Chicken Burrito Bowl Meal Prep
This Chicken Burrito Bowl combines browned ground chicken seasoned with classic Southwestern spices over cooked brown rice. Topped with black beans, corn, and pico de gallo, it has layers of texture and flavor. The accompanying chipotle cream sauce, made from Greek yogurt and minced chipotle pepper, adds a smoky tang. The components can be prepared in advance for convenient meal prep bowls with balanced protein, grains, and vegetables.
Ingredients
- 1 cup brown rice
- 1 tablespoon olive oil
- 1 ½ pounds ground chicken
- ½ teaspoon chili powder
- ½ teaspoon garlic powder
- ½ teaspoon cumin ground
- ½ teaspoon oregano
- ¼ teaspoon onion powder
- ¼ teaspoon paprika
- salt to taste, Kosher salt and freshly ground
- black pepper to taste, Kosher salt and freshly ground
- 1 black beans 15-ounce can, drained and rinsed
- 1 corn whole kernel, canned, drained, 15.25 ounces
- ½ cup Pico de Gallo homemade or store-bought
For the chipotle cream sauce
- ½ cup Greek yogurt plain, nonfat
- 1 chipotle pepper in adobo sauce minced
- 1 clove garlic minced
- 1 tablespoon lime juice freshly squeezed
Instructions
- To make the chipotle cream sauce, whisk together Greek yogurt, chipotle pepper, garlic and lime juice; set aside.

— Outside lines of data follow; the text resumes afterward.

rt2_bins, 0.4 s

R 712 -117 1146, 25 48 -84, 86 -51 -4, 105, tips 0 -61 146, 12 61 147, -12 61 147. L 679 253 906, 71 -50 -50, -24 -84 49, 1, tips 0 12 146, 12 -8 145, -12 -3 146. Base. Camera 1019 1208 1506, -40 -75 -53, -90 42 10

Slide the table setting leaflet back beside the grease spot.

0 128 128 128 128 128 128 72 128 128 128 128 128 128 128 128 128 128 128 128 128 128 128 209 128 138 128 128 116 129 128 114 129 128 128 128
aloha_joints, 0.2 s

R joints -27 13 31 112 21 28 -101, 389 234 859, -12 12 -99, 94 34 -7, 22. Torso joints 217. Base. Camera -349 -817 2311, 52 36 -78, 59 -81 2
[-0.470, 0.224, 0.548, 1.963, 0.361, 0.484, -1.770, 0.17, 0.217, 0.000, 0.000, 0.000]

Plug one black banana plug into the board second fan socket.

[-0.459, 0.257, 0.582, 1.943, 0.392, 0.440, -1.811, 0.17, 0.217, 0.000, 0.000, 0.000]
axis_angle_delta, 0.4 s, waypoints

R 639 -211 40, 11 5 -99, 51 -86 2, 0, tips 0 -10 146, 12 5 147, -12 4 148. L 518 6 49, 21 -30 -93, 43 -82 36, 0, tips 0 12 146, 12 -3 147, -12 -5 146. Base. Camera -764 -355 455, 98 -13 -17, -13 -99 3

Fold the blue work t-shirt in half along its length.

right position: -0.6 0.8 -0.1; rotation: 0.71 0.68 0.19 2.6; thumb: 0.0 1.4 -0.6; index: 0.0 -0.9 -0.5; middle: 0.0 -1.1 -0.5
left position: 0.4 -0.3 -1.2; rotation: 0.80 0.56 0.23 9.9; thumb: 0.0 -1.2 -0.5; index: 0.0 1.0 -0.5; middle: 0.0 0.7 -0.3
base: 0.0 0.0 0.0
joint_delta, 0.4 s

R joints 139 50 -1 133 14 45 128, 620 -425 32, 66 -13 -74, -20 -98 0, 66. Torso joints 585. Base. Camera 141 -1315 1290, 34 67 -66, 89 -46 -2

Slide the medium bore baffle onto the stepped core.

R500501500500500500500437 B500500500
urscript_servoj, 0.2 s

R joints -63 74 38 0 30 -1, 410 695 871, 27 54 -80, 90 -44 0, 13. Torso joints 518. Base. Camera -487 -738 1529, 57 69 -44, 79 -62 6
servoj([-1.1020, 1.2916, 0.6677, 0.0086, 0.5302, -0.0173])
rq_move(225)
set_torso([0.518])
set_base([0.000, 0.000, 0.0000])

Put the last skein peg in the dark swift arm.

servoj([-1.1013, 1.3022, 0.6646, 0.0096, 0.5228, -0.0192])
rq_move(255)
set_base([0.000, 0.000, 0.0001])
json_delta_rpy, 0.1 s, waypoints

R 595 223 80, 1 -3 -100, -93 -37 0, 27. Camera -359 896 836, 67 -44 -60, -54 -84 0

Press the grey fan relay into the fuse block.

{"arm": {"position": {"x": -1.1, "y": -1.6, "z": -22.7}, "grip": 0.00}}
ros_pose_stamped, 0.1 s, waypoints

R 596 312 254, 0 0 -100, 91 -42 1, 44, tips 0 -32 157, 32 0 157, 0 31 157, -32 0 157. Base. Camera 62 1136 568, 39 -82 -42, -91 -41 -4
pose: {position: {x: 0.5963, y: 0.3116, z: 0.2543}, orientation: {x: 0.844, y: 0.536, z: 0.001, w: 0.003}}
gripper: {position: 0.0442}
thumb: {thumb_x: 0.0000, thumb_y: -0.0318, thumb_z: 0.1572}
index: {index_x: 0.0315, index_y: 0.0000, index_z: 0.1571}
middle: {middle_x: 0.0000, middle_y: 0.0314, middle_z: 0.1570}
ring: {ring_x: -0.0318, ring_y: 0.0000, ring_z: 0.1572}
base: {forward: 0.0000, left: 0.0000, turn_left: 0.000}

- In a large saucepan of 2 cups water, cook rice according to package instructions; set aside.
- Heat olive oil in a large stockpot or Dutch oven over medium high heat. Add ground chicken, chili powder, garlic powder, cumin, oregano, onion powder and paprika; season with salt and pepper, to taste.
- Cook until chicken has browned, about 3-5 minutes, making sure to crumble the chicken as it cooks; drain excess fat.
- Divide rice into meal prep containers. Top with ground chicken mixture, black beans, corn and pico de gallo, drizzled with chipotle cream sauce.